Still, he listened, and waited. He could not sense Ukelele, as he was still inside the bulk of Ashen. However, the hunter had already heard them discuss the fact that he couldn’t be left in there. They would take him out eventually…

Jeh and Ashen explained the situation to Suro, but Jeh notably didn’t reveal much of anything about the contents of Ukelele’s letter. This infuriated the hunter—was the immortal child a security risk or not? What had been in there? Were she anyone else, she would just be taken out as a potential security risk, but no, that wasn’t even possible.

They were being too clever, and the hunter was not the sort that enjoyed a challenge. Efficiency and cleanliness was the rule of the game, and challenges tended to get dirty.

He cursed himself for not planning on any Green being nearby the first time.

“We need to come up with some kind of plan,” Suro said. “I have the means to pinpoint her location, but only if she’s using the arcane firearm you think she is.”

Correct, little cat.

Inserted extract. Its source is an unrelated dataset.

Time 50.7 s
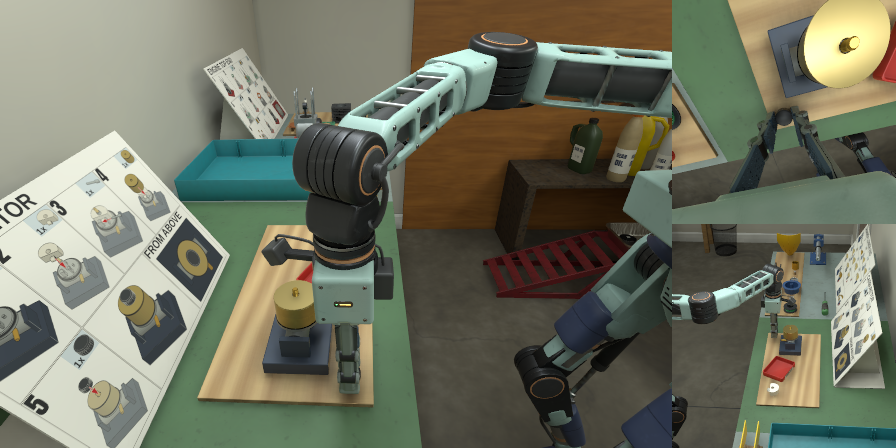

Aggravatingly correct…

“And while more information would be beneficial, I trust Jeh knows what she can and can’t tell us.”

“Not really,” Jeh said with a shrug. “But I’m not taking any risks.”

Just say something, you foolish child! Give me a reason to lay waste to this entire area!

“Anyway…” Suro started pacing in a circle. “Hmm…”

“You are deep in thought.”

“I am considering the possibility that everything we say is heard,” Suro said. “Ukelele is not speaking for a reason.”

Diadem you, cat!

“Eh?” Jeh said, confused.

“Rather simply, if he just couldn’t say certain pieces of information, he could talk like you are, Jeh. But he’s not saying anything. We must assume all we say can be heard.” Suro turned to Ashen. “Ashen, project words directly into my mind, I’ll respond nonverbally.”

And then Ashen started talking without broadcasting.

Diadem, diadem, diadem! The hunter wanted to roar, but kept it under control. His hearing was good enough that he could tell Suro was nodding and shaking his head, but as for what Ashen was putting in his mind, he had no idea.

“This is so weird,” Jeh said, looking between Ashen and Suro. “It’s an entire private conversation—oh! I hear you, Ashen! …Oh, different conversation? Annoying.”

Annoying doesn’t even begin to cover it. The hunter couldn’t make his ears any more precise and they wouldn’t help even if they were. He was just going to have to make do with what was being presented to him, which was… this nonsense.

They were clearly forming a plan, some way to either track him or get Ukelele to some kind of perceived safety. He watched carefully and closely for any sign of movement.

He was eventually greeted to it—part of Ashen began to separate from her main body, a shell just large enough to potentially hide Ukelele within. But the Hunter knew better; this would be the decoy, trying to get him to reveal himself. Perhaps all they wanted was to get him to shoot, but he wasn’t going to give it to them.

Then he heard the ground beneath Ashen creak slightly.

They think I’m listening, but they don’t know how sensitive my ears are! Focusing his senses on that location, he was able to determine that another section of Ashen was being moved under the ground slowly.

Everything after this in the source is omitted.